Christmas messege from the Director
We wish you a Merry Christmas and Happy New Year.
Dear Friends,
the established mechanisms of international society are creaking in today’s world; its norms strained. Geopolitical competition threatens a new conflict in our backyard, and is materialised also in the shapeless conflict at the interface of the traditional statescape and the new, virtual great (cyber-)steppe that intersects it. It is the world of great movements in which mitigating the impact of climate change is conservative politics while attenuating global inequalities is inseparably bound to the cosmopolitan promotion of human rights.
It is the mission of the Institute of International Relations Prague to represent this world in its complexity and constant becoming, without trivial, simple formulas; to challenge the falsely simplistic, ideological solutions; and to bridge the world of policy and independent expertise in public interest.

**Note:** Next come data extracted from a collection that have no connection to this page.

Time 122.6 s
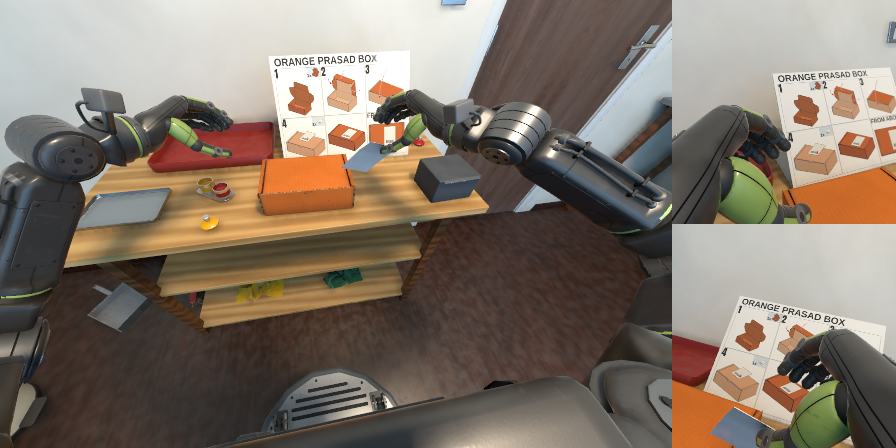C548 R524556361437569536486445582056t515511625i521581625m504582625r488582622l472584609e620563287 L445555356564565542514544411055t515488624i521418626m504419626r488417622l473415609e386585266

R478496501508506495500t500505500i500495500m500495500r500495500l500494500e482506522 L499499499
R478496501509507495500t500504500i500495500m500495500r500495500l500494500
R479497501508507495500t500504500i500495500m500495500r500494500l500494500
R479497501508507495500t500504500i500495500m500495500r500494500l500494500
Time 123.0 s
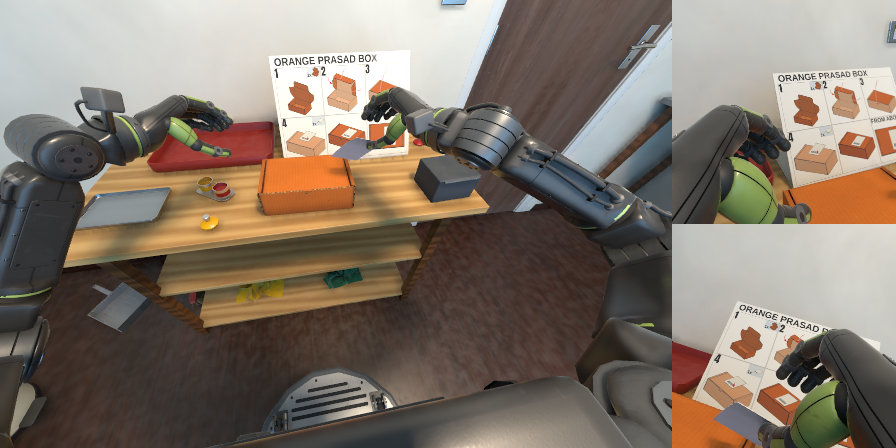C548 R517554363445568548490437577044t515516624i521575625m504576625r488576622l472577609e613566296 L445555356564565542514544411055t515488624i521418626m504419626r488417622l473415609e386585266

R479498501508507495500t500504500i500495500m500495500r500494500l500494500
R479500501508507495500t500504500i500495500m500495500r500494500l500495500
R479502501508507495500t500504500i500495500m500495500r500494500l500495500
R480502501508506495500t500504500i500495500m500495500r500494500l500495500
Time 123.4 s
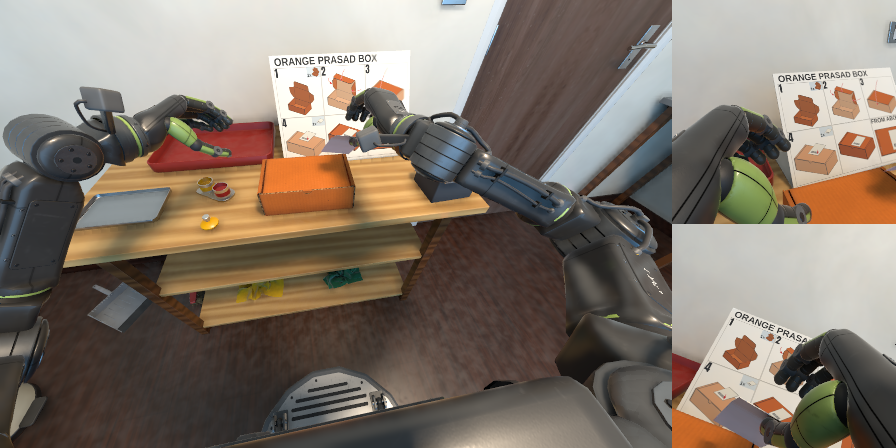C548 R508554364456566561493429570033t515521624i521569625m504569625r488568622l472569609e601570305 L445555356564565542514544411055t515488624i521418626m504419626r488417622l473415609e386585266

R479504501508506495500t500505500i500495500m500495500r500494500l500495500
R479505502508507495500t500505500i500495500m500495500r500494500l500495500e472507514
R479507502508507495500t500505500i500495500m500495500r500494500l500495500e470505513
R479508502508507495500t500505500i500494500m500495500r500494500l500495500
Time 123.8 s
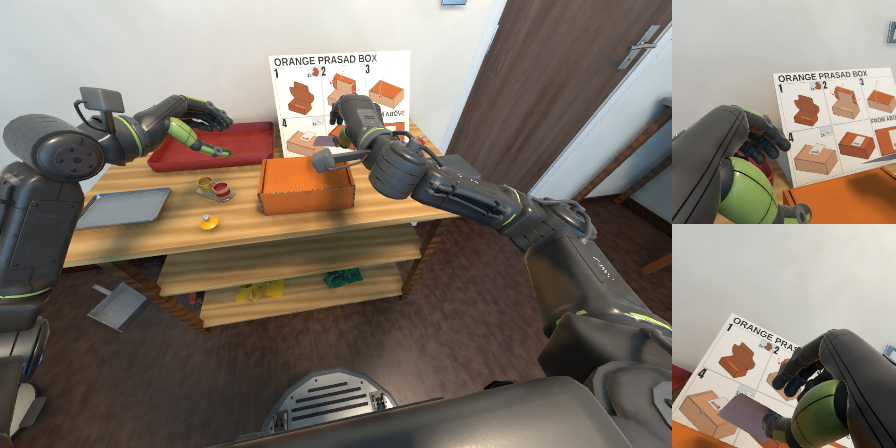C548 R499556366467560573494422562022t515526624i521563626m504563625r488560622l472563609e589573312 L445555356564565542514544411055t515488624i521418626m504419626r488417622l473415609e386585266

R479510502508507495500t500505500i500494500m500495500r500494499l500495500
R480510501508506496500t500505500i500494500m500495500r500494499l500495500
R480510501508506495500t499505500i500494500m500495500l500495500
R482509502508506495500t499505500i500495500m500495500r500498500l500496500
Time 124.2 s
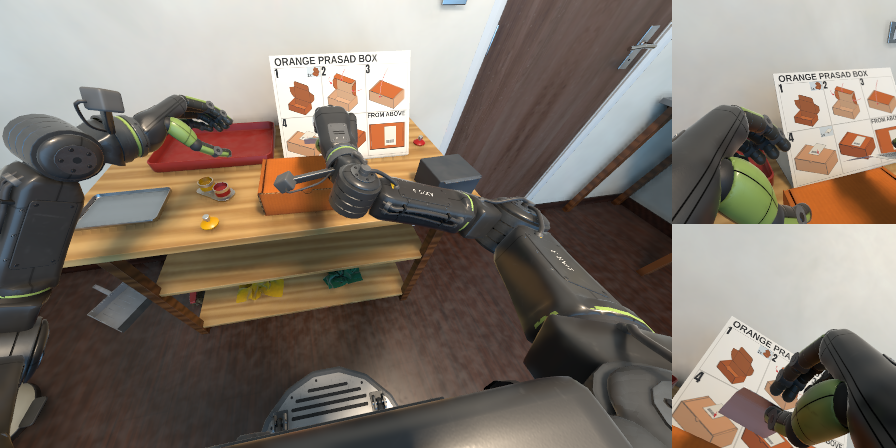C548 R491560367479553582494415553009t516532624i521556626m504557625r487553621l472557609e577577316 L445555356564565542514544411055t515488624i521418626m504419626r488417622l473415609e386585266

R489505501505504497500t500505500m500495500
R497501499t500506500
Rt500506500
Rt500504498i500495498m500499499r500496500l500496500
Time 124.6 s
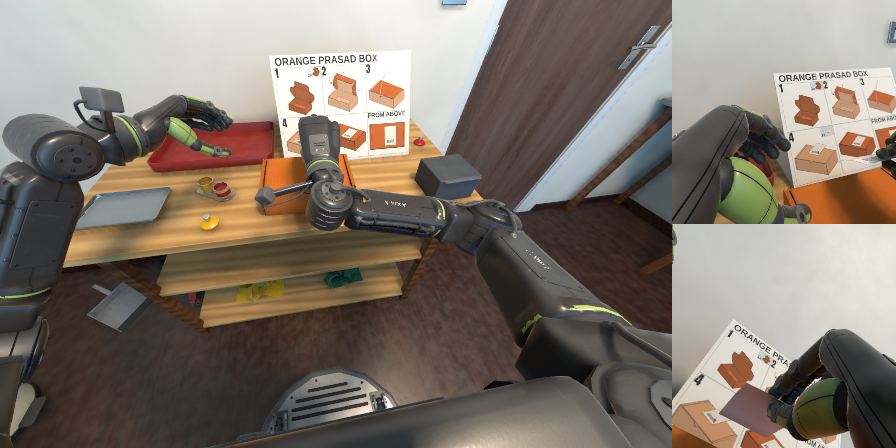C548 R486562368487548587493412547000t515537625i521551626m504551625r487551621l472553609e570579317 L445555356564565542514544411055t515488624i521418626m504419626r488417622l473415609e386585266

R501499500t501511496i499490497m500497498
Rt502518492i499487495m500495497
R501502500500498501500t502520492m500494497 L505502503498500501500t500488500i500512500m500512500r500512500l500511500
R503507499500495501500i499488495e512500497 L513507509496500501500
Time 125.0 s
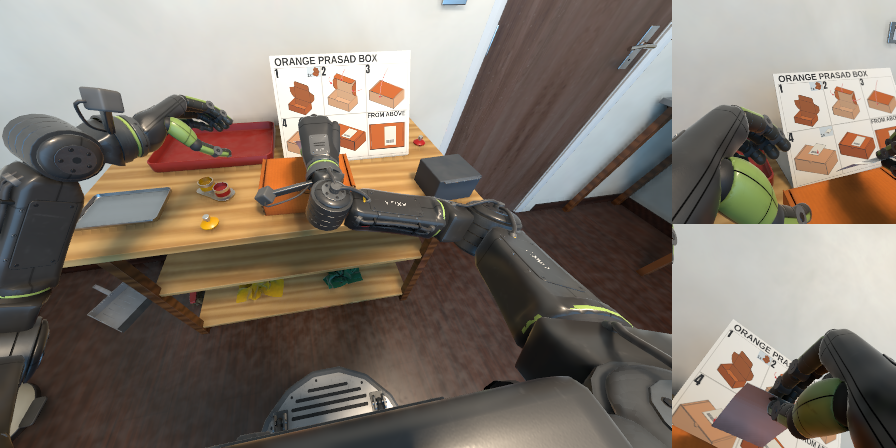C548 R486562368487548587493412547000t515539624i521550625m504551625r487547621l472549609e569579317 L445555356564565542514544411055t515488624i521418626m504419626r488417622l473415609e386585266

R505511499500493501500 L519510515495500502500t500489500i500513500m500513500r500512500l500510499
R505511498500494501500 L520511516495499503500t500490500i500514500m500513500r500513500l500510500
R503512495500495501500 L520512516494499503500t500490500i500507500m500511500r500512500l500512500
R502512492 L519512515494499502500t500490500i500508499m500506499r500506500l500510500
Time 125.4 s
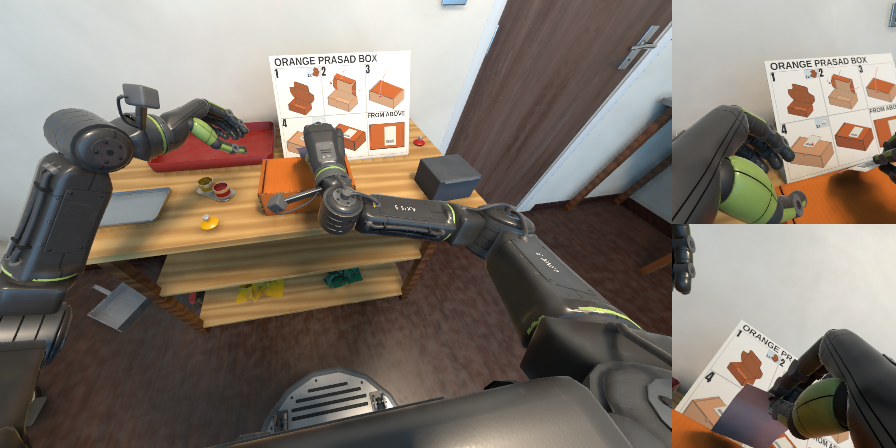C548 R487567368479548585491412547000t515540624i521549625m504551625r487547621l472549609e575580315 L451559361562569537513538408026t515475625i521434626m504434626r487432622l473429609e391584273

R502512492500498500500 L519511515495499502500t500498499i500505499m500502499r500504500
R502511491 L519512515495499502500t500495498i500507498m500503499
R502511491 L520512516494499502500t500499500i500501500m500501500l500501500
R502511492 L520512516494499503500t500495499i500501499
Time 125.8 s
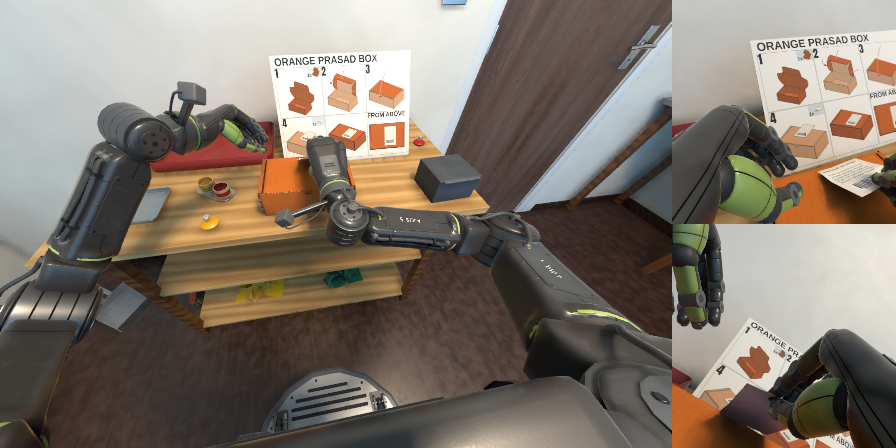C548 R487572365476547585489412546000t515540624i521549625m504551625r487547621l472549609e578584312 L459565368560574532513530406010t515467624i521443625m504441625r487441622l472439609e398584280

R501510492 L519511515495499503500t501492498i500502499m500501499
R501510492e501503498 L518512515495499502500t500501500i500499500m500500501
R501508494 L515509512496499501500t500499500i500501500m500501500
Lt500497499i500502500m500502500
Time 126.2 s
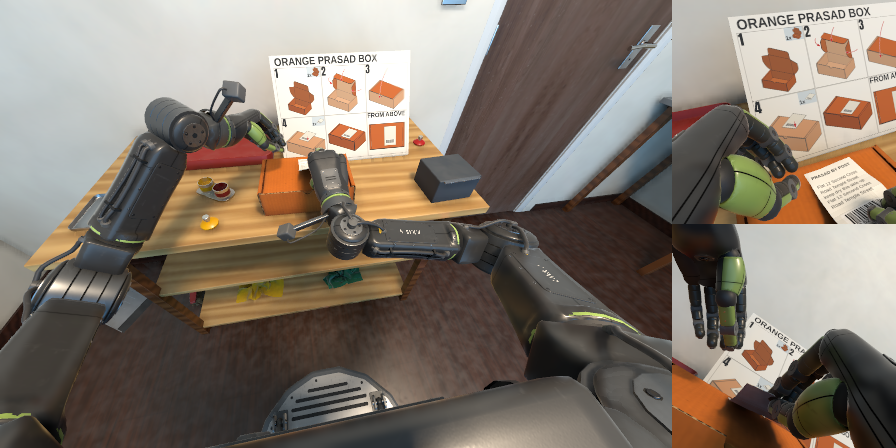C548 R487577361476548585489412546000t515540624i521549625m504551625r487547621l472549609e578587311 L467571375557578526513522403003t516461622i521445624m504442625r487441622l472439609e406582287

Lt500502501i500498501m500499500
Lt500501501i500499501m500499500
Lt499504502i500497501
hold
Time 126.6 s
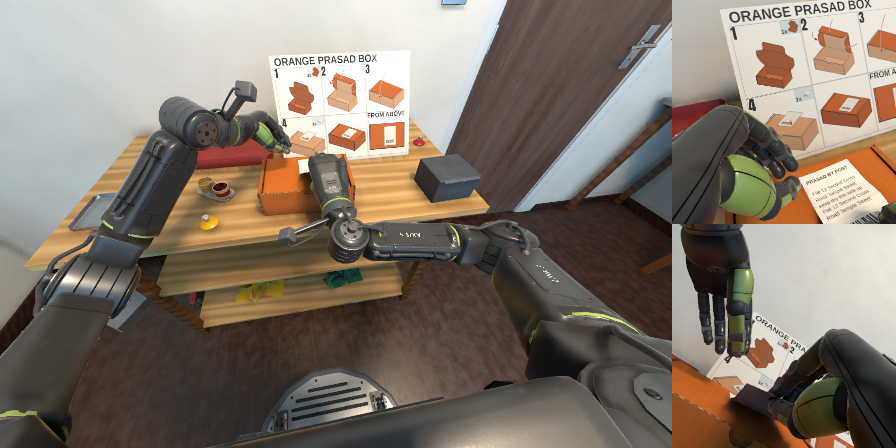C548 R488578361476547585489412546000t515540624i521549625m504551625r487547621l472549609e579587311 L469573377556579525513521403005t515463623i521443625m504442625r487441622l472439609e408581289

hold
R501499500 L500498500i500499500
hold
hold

Sometimes, we do so inconspicuously, without spectacle and self-promotion, but with the confidence grounded in long-term, carefully tended expertise, the tradition of internationally recognised academic research translated for the needs of the makers of Czech foreign policy, and with impact thanks to our close relationship with the Ministry of Foreign Affairs of the Czech Republic.
The Institute is a research institution with history – next year, it will celebrate 65 years since its foundation. For most of that time, it has served the free and open society, and contributes to the making of democratic Czech foreign policy. It is a role that is not always universally applauded, but important nonetheless; and the Institute’s position at the interstice of academic research, policy and public debate is singular.
The Institute is more than an established institution, however. It is also a community of people with a will to knowledge and tools to explore its limits; of people who do not keep the knowledge under the lid but broadcast it broadly in the interest of more competent and compassionate policy.
In the campaign, you can see a small compilation of what we are proud to have achieved in the past year. I am very pleased that our voices have been heard in top international academic and policy journals; and equally so, that they have had their place in the live debates that concern the direction of Czech foreign policy – in particular now, when it undergoes an important update responding to changes in the international environment.
We will continue to speak on those matters and I very much hope that we will continue to benefit from your kind support.
I wish to all of you joyful holidays and all the best in the new year – with the hope that for millennia comes with this festive season even as the worst winter is always yet to come, that the next year will bring relief even in international politics and light will get in through the cracks in its machines.